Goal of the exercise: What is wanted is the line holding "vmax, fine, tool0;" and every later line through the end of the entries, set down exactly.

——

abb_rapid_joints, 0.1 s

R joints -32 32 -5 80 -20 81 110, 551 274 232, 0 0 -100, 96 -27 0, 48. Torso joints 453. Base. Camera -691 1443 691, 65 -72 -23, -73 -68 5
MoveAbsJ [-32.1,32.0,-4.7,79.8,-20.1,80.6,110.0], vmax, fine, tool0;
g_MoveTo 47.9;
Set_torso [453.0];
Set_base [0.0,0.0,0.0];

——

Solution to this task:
MoveAbsJ [-32.1,32.0,-4.7,79.8,-20.1,80.6,110.0], vmax, fine, tool0;
g_MoveTo 47.9;
Set_torso [453.0];
Set_base [0.0,0.0,0.0];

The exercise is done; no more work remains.